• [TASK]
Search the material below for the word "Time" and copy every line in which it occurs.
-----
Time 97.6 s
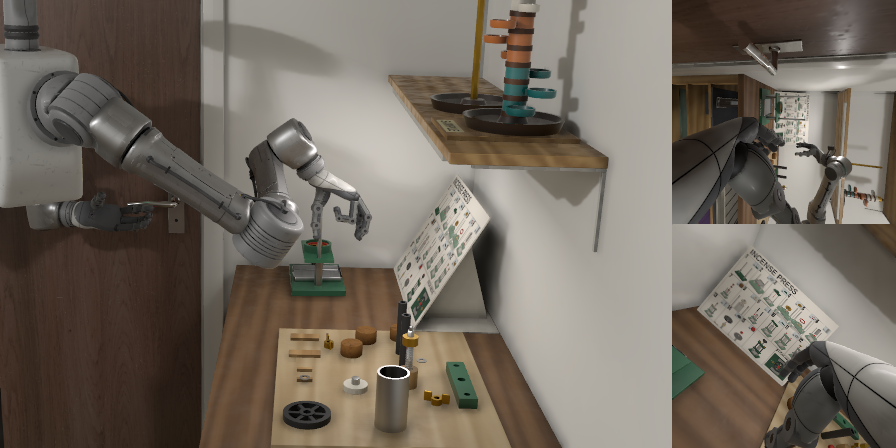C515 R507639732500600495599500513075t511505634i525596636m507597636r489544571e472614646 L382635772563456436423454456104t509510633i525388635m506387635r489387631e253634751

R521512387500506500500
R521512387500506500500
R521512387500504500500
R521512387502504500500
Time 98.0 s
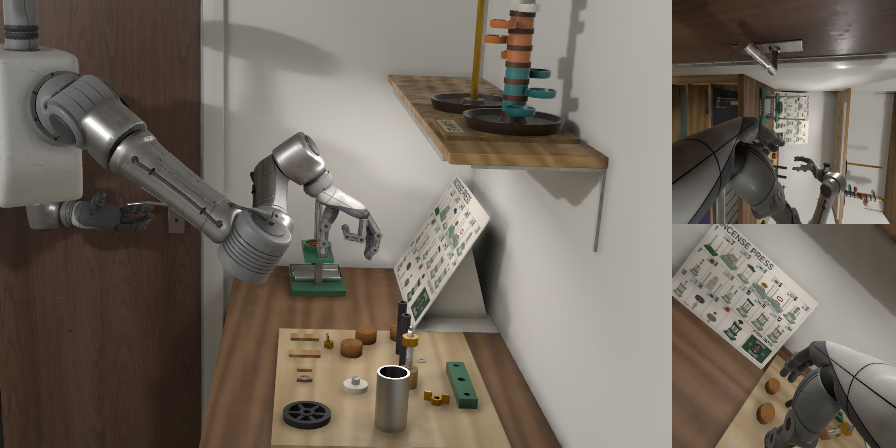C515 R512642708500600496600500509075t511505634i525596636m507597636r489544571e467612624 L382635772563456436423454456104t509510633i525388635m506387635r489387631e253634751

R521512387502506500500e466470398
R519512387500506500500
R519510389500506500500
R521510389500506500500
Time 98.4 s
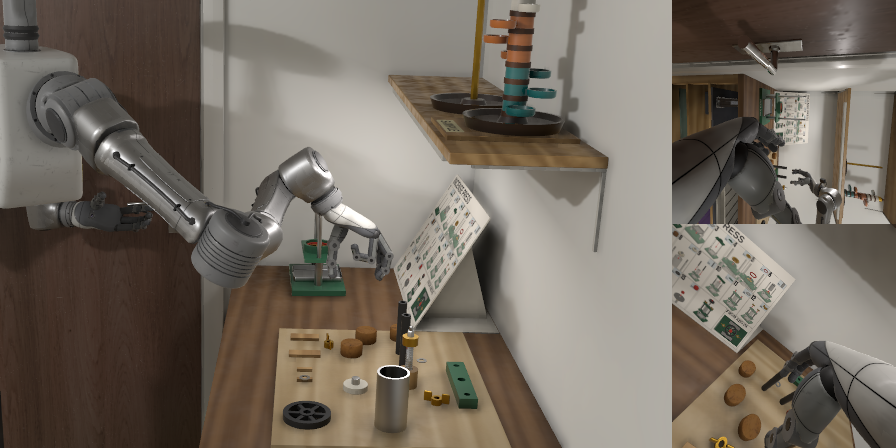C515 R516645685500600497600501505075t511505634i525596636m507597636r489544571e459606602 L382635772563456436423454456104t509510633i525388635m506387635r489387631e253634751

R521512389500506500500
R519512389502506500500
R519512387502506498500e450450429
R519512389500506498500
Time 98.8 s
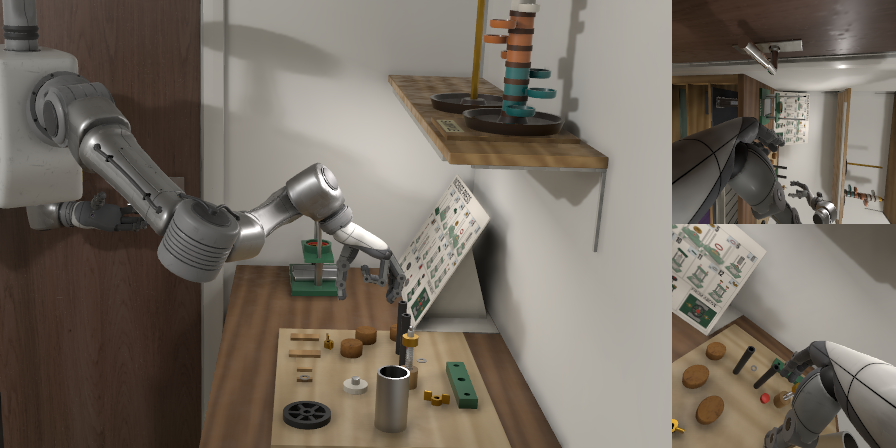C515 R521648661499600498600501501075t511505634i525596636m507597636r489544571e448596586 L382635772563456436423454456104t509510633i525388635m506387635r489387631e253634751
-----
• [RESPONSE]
Time 97.6 s
Time 98.0 s
Time 98.4 s
Time 98.8 s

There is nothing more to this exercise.